The outcome is not simply test coverage, but documented security assurance tied directly to recognized weakness definitions.

Scaling Assurance for the RISC-V Ecosystem

RISC-V’s consistent ISA foundation enables reusable security requirement templates, parameterized verification properties, and portable C-based test workloads. Once developed, these artifacts can be applied across multiple RISC-V cores with minimal modification, significantly reducing non-recurring engineering (NRE) effort.

The benefits of templatizing CWE-derived security requirements for RISC-V processors include:

• Teams can avoid starting from scratch for each integration.
• Scope inclusion decisions can be repurposed.
• Verification properties can be parameterized for specific RTL implementations.
• C-based tests can be compiled using standard RISC-V toolchains and reused across multiple cores with minimal modification.

This portability is particularly powerful for programs integrating multiple RISC-V implementations across product lines or lifecycle revisions.

Demonstrated Use Case: SiFive X280 3PIP Assurance

In a collaboration between Cycuity (an Arteris brand), SiFive, and BAE Systems, the methodology was applied to a commercial RISC-V core integrated into a larger SoC. Of 60 CWEs identified as potentially in scope, 16 have been analyzed using templated security requirements and reusable verification infrastructure spanning information-flow rules, static analysis, portable C-tests, and assertion-based verification.

What the Results Reveal

Of the 16 CWEs analyzed:

• 12 were confirmed passing under the defined requirements.
• 3 were flagged as failing by rule definition.
• 1 was determined to be out of scope after deeper analysis.

Importantly, failing a CWE does not inherently indicate a vulnerability—it highlights divergence from formal CWE definitions and prompts system-level evaluation of mitigation strategy.

For example, evaluation of debug-mode transitions revealed that sensitive registers are not automatically cleared when entering debug mode. While architecturally intentional, this behavior required software mitigation planning at the system level. Similarly, analysis of register reset conditions identified registers not explicitly initialized at reset. Although deemed non-critical in context, the structured analysis ensured no assumptions were left unvalidated.

These findings highlight an essential point: assurance is not simply about finding flaws, but it is about eliminating uncertainty. Engineers and managers alike gain clearer visibility into implementation behavior, design intent, and mitigation boundaries.

Reducing NRE Through Reusable Assurance Templates

One of the most valuable outcomes of the RISC-V initiative is measurable reduction in assurance effort. Once security requirement templates, property macros, and portable test harnesses are defined, subsequent RISC-V cores can be evaluated with significantly reduced engineering investment. The methodology enables acceleration without sacrificing rigor.
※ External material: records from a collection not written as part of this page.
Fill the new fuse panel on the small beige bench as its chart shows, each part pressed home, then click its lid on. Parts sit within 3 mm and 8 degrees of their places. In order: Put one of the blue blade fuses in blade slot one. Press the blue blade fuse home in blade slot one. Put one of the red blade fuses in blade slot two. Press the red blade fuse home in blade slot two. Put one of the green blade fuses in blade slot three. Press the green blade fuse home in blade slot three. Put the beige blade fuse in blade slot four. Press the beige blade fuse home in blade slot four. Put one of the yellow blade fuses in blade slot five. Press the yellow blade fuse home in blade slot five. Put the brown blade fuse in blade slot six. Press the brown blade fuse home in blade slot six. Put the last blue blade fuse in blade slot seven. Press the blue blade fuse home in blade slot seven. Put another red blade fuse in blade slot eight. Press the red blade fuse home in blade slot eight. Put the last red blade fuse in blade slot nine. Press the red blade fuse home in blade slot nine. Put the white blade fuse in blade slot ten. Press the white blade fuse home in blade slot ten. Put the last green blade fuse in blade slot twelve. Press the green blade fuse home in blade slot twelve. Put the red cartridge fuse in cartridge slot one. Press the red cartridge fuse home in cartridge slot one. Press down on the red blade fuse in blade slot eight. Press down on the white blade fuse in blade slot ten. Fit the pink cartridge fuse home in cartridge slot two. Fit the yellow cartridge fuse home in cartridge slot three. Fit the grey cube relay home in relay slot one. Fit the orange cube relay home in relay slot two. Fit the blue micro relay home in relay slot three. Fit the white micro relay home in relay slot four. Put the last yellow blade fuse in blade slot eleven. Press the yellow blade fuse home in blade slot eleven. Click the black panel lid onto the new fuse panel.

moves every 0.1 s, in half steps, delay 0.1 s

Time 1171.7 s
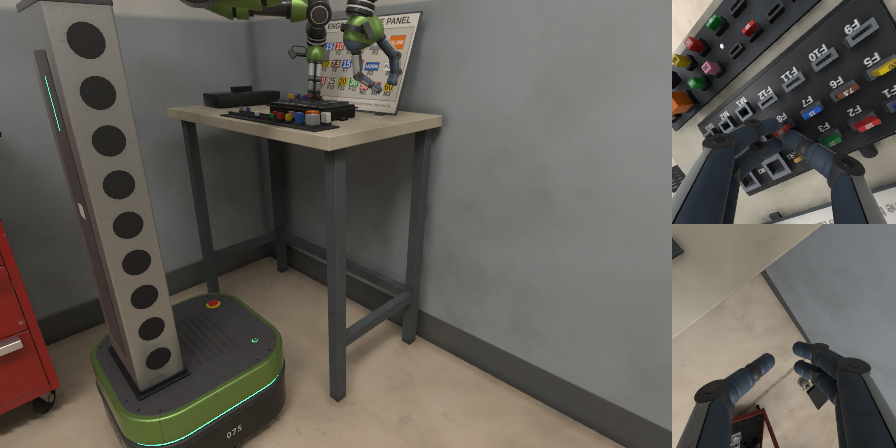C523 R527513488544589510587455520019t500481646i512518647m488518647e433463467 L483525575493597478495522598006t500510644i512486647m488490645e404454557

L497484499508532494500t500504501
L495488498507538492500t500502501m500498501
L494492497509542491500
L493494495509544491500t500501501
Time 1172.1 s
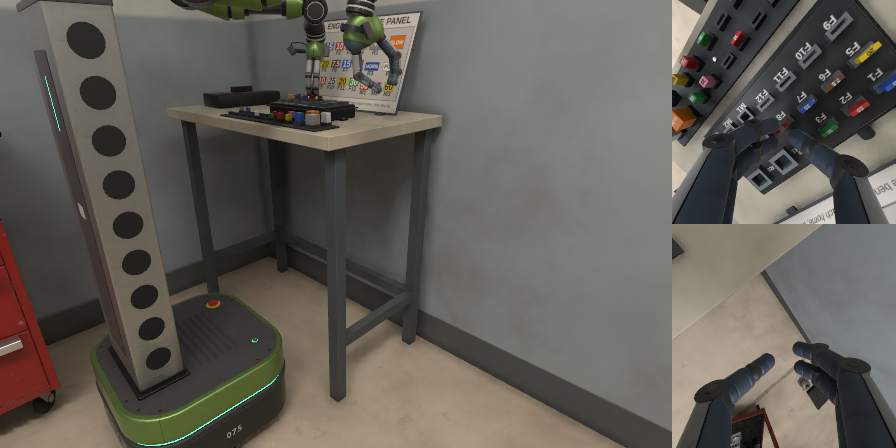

Verification teams can focus effort where differentiation truly exists, such as implementation-specific signals, privilege modes, memory maps, and integration boundaries, rather than recreating foundational security requirements. For government and defense programs under Trusted and Assured Microelectronics (T&AM) objectives, this repeatability directly supports both technical assurance and program schedule constraints.

Strengthening the Design Supply Chain for RISC-V

As microelectronics ecosystems diversify, design supply chains now span open-source repositories, commercial IP vendors, integrators, tool providers, and system-level developers. Supply chain security cannot be enforced solely at procurement but must be embedded within the design verification lifecycle.

CWE-based assurance provides a shared technical language across stakeholders, for instance:

• IP providers can align their documentation and artifacts to standardized weakness definitions.
• Integrators can demand traceable evidence.
• System architects can quantify residual risk and implement deliberate mitigations.

This transparency strengthens collaboration without exposing proprietary RTL or design details unnecessarily.

Looking Ahead: Expanding Beyond RISC-V

While this work focuses on RISC-V, the methodology generalizes to any third-party IP, from processors to accelerators and peripherals. Assurance will never be zero cost, but structured, reusable frameworks transform it from reactive compliance into a scalable engineering discipline. For organizations building on RISC-V and beyond, this shift is foundational to safeguarding modern design supply chains.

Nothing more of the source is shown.